Python coding tips #2: string formatting

The idea behind this topic is a newer way of doing string formatting. If we want to say a simple print out like "Error: Test case 'test_string_formatting' has failed", where test_string_formatting is a value determined by a variable test_case_name, we have a couple of options:

String concatenation

The simplest method, and the one most likely to be used by beginners, is to simply concatenate the strings together:

1
2
def print_error(test_case_name):
    print "Error: Test case '" + test_case_name + "' has failed"

Easy to understand, although a bit messy in the above example with the single quotes. The main issue with this method is  only works if the variable you are using is a string. For example:

1
print "The port  number " + port_number + " is in use"

If the variable port_number is a string, then it will work fine. If the variable port_number is an integer value, then you will get a type exception. The work around is to always cast the variable as a string:

1
print "The port  number " + str(port_number) + " is in use"

It also begins to be messy when multiple strings are being concatenated:

1
2
def print_error(test_case_name, error, admin_name, admin_email):
    print "Error: Test case '" + test_case_name + "' has failed with message " + error + ". Please re-run '" + test_case_name + "' or contact " + admin_name + " at: " + admin_email

 Modulo formatting

The second approach, which is more commonly used in Python 2.X, is the modulo style formatting. This behaves almost identically to how the print functions in C/C++ do their formatting.

1
2
def print_error(test_case_name):
   print "Error: Test case '%s' has failed" % test_case_name

This allows your string to format to look a lot cleaner than using the concatenation approach. It also allows the use of non-string elements without casting.

1
print "The port number %d is in use" % port_number

The above example uses %d to indicate that it is expecting an integer value, instead of the normal %s string format. This also allows easier use of multiple formats per line, for example:

1
2
def print_error(test_case_name, error, admin_name, admin_email):
    print "Error: Test case '%s' has failed with message %s. Please re-run '%s' or contact %s at: %s" % (test_case_name, error, test_case_name, admin_name, admin_email)

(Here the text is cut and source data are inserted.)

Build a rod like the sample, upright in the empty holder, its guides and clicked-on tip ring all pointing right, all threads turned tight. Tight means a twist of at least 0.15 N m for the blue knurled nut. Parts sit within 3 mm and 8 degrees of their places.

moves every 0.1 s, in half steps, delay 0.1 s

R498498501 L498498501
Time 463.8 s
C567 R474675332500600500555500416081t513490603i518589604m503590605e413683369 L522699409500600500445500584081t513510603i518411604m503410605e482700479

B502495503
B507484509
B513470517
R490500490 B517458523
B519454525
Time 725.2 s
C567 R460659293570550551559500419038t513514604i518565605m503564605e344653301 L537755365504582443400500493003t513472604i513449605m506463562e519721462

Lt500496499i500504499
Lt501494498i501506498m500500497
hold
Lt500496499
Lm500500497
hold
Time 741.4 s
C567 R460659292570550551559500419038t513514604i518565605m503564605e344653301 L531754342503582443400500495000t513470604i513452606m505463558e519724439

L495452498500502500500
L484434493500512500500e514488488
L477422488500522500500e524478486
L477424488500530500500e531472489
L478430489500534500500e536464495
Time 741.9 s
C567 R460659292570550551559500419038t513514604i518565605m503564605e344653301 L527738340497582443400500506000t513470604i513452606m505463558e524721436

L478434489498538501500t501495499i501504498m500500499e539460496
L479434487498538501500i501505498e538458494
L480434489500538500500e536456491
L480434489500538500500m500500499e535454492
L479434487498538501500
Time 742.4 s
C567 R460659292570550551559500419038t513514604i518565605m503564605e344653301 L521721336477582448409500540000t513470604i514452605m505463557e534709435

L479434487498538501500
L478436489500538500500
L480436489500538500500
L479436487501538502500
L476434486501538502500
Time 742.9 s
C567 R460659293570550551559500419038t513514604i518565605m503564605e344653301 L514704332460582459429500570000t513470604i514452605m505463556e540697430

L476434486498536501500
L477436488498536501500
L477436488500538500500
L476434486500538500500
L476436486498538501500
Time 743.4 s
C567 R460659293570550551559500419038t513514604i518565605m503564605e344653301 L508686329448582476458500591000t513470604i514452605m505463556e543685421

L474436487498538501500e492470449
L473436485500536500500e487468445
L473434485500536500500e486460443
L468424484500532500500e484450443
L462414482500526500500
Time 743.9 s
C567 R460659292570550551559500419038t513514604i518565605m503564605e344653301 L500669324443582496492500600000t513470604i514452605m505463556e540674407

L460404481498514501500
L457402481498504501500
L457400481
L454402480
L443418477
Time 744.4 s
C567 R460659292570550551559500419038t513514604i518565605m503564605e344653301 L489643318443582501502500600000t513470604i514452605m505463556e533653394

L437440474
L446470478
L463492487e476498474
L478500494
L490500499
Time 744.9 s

It is a little nicer than the string concatenation method in terms of readability, but it is still not the best when you get over 3-5 formats or duplicate elements in the string (above, test_case_name appears in the string twice). You can do some tricks to make it a bit easier to read:

1
2
def print_error(test_case_name, error, admin_name, admin_email):
    print "Error: Test case '%(tc)s' has failed with message %(error)s. Please re-run '%(tc)s' or contact %(admin_name)s at: %(email)s" % {"tc": test_case_name, "error": error, "admin_name": admin_name, "email": admin_email}

The above is easier to associate which variable appears where in the string, but requires you to create a dictionary.

format () method

Starting in Python 2.6, they introduce a built-in method called format() to replace the above modulo style formatting. 

1
2
def print_error(test_case_name):
   print "Error: Test case '{}' has failed".format(test_case_name)

Each {} is replaced by the argument of the format() method. The main benefit is that this method does not care what the passed type is.

1
print "The answer to {} is {} + {} = {}".format("Question 1", 4, 6.578, 4 + 6.578)

In the above, you don't have to specify which value is a string, which is an integer, or a float. All that is handled in the format() method. If you want to type check, you can specify what you expect per formatting item:

1
print "The answer to {:s} is {:d} + {:f} = {:f}".format("Question 1", 4, 6.578, 4 + 6.578)

You can also use indexing to not have to repeat multiple arguments, for example:

1
2
def print_error(test_case_name, error, admin_name, admin_email):
    print "Error: Test case '{}' has failed with message {}. Please re-run '{}' or contact {} at: {}".format(test_case_name, error, test_case_name, admin_name, admin_email)

 is equivalent to:

1
2
def print_error(test_case_name, error, admin_name, admin_email):
    print "Error: Test case '{0}' has failed with message {1}. Please re-run '{0}' or contact {2} at: {3}".format(test_case_name, error, admin_name, admin_email)

This uses indexes to determine what is being substituted. The number in the braces represents the argument position of the format() method starting at zero. In the above example, we don't have to repeat the test_case_name argument as we are referencing it as {0}

You can also use keywords to reference each substitution:

1
2
def print_error(test_case_name, error, admin_name, admin_email):
    print "Error: Test case '{tc}' has failed with message {error}. Please re-run '{tc}' or contact {admin_name} at: {email}".format(tc=test_case_name, error=error, admin_name=admin_name, email=admin_email)

Of course, there is much more you can do with this method that I can't describe here, so please check out out the official Python docs on string types.

Which to use

There is no real downside to using any of these approaches, however the .format method will most likely make your life easier due to its internal handling of types. Another example of this is with unicode characters, for example:

1
2
3
4
5
# coding=utf-8
a = u'text'
b = "日本のフォルダ"
print "> {0} {1}".format(a, b)
print "> %s%s" % (a, b)

The second modulo formatting example will fail with encoding issues.